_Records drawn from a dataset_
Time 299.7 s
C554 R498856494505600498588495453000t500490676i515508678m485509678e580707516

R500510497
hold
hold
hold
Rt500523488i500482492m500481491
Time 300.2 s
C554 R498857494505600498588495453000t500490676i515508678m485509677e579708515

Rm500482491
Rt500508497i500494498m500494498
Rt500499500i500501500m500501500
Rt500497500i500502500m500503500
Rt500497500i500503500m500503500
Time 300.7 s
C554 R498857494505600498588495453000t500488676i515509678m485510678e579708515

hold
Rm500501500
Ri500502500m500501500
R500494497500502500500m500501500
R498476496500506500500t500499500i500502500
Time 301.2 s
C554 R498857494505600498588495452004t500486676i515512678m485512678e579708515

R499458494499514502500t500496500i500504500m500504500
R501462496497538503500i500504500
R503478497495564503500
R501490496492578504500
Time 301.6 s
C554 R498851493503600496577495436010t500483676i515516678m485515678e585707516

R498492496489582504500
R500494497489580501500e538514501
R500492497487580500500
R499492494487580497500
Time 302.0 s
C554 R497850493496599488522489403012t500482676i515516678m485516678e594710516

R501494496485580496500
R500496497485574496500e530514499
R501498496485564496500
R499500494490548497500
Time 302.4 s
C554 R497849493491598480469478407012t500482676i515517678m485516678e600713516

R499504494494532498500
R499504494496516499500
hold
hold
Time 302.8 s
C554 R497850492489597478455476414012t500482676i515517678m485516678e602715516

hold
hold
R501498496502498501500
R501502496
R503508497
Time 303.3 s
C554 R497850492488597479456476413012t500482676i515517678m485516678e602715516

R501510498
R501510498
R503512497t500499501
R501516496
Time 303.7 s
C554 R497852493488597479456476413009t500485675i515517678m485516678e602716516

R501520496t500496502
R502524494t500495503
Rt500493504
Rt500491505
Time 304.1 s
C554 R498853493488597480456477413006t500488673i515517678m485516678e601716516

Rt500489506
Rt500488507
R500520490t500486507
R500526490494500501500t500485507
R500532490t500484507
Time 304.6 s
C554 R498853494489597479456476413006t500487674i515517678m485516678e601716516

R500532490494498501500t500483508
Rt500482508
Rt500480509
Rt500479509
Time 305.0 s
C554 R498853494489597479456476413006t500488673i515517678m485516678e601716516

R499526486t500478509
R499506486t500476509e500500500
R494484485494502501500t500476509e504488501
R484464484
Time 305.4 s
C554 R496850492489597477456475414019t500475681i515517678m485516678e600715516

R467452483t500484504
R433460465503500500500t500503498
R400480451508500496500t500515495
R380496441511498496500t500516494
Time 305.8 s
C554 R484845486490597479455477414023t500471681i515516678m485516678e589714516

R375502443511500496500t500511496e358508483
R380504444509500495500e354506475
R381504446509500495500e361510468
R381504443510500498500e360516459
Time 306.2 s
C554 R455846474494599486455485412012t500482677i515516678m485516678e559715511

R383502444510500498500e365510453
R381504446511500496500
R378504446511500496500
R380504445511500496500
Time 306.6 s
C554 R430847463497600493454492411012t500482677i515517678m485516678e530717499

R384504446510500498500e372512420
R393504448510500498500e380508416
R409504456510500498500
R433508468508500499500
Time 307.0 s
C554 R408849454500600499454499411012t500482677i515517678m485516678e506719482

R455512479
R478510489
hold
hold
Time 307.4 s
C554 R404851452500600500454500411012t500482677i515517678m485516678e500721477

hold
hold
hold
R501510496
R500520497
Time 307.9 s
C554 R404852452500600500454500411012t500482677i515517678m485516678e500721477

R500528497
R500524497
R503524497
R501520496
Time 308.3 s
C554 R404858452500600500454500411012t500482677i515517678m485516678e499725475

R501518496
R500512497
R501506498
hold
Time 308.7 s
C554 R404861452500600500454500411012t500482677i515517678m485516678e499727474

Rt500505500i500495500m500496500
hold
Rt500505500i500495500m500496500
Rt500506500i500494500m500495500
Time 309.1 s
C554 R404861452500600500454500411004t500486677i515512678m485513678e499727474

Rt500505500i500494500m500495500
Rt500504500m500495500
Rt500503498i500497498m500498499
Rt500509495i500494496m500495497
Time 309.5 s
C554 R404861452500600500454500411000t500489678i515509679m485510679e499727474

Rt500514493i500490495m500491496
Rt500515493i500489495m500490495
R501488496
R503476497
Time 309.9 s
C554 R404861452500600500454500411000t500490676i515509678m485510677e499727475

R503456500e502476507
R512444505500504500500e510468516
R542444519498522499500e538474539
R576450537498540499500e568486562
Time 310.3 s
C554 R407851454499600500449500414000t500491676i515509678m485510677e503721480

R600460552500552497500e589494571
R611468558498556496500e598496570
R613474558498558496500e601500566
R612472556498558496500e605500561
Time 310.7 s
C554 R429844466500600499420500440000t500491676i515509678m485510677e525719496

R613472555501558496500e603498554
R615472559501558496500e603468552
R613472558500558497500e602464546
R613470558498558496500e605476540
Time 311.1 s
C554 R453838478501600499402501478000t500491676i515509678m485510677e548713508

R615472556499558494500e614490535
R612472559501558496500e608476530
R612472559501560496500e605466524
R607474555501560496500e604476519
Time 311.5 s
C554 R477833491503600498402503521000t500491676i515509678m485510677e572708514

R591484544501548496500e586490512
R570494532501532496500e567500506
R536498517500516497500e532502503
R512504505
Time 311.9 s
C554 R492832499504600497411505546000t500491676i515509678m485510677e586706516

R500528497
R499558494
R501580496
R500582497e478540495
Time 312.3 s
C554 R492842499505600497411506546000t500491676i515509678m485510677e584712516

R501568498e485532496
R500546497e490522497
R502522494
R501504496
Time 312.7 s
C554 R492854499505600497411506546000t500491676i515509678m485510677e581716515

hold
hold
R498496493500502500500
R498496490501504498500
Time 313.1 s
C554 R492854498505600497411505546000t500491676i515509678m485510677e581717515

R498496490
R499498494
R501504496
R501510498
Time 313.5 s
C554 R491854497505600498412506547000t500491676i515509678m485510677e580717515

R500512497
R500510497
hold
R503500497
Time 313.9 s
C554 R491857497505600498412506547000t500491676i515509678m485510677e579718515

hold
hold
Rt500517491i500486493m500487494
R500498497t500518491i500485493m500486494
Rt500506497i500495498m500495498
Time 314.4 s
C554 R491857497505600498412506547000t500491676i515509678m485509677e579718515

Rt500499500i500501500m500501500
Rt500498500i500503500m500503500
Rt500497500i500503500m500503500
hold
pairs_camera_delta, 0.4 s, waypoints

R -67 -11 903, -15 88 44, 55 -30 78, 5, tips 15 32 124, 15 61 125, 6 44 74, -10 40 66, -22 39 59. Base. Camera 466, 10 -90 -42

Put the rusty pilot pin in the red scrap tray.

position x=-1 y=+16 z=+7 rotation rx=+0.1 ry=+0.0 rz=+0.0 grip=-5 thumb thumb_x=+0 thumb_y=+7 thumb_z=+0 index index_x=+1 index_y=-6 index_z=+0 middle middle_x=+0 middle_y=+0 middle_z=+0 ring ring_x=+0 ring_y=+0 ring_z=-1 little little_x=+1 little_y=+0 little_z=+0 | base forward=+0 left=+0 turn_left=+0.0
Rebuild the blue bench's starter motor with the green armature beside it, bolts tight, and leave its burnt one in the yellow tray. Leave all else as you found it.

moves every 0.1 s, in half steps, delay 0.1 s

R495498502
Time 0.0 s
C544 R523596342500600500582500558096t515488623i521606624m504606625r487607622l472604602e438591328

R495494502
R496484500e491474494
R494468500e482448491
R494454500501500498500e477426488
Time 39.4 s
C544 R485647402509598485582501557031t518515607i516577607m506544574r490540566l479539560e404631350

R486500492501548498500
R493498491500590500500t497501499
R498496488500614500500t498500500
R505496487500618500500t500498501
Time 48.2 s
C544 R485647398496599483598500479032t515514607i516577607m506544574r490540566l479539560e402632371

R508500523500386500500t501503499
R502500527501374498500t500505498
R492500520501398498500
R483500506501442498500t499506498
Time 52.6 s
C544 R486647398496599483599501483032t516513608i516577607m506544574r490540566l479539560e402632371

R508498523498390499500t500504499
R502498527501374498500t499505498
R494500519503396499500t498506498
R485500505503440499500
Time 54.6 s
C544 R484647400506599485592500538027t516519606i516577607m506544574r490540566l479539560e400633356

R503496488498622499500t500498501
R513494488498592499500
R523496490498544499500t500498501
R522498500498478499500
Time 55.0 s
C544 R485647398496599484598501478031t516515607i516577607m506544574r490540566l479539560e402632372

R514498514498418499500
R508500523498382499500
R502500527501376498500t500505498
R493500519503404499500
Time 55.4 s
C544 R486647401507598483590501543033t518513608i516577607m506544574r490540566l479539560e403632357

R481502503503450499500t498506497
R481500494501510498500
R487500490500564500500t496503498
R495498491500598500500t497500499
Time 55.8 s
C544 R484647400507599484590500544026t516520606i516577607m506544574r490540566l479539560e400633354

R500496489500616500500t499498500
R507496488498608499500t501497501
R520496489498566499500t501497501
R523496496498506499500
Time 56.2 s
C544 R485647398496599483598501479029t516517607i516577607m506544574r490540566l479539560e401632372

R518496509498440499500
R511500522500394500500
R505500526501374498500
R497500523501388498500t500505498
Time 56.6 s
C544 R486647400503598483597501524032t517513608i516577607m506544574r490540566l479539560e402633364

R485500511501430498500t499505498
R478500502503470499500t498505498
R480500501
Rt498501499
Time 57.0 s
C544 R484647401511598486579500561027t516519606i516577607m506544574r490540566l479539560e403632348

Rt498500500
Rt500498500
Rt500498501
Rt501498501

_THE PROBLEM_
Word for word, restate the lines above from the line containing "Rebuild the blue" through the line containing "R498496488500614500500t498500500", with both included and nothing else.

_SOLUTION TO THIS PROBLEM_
Rebuild the blue bench's starter motor with the green armature beside it, bolts tight, and leave its burnt one in the yellow tray. Leave all else as you found it.

moves every 0.1 s, in half steps, delay 0.1 s

R495498502
Time 0.0 s
C544 R523596342500600500582500558096t515488623i521606624m504606625r487607622l472604602e438591328

R495494502
R496484500e491474494
R494468500e482448491
R494454500501500498500e477426488
Time 39.4 s
C544 R485647402509598485582501557031t518515607i516577607m506544574r490540566l479539560e404631350

R486500492501548498500
R493498491500590500500t497501499
R498496488500614500500t498500500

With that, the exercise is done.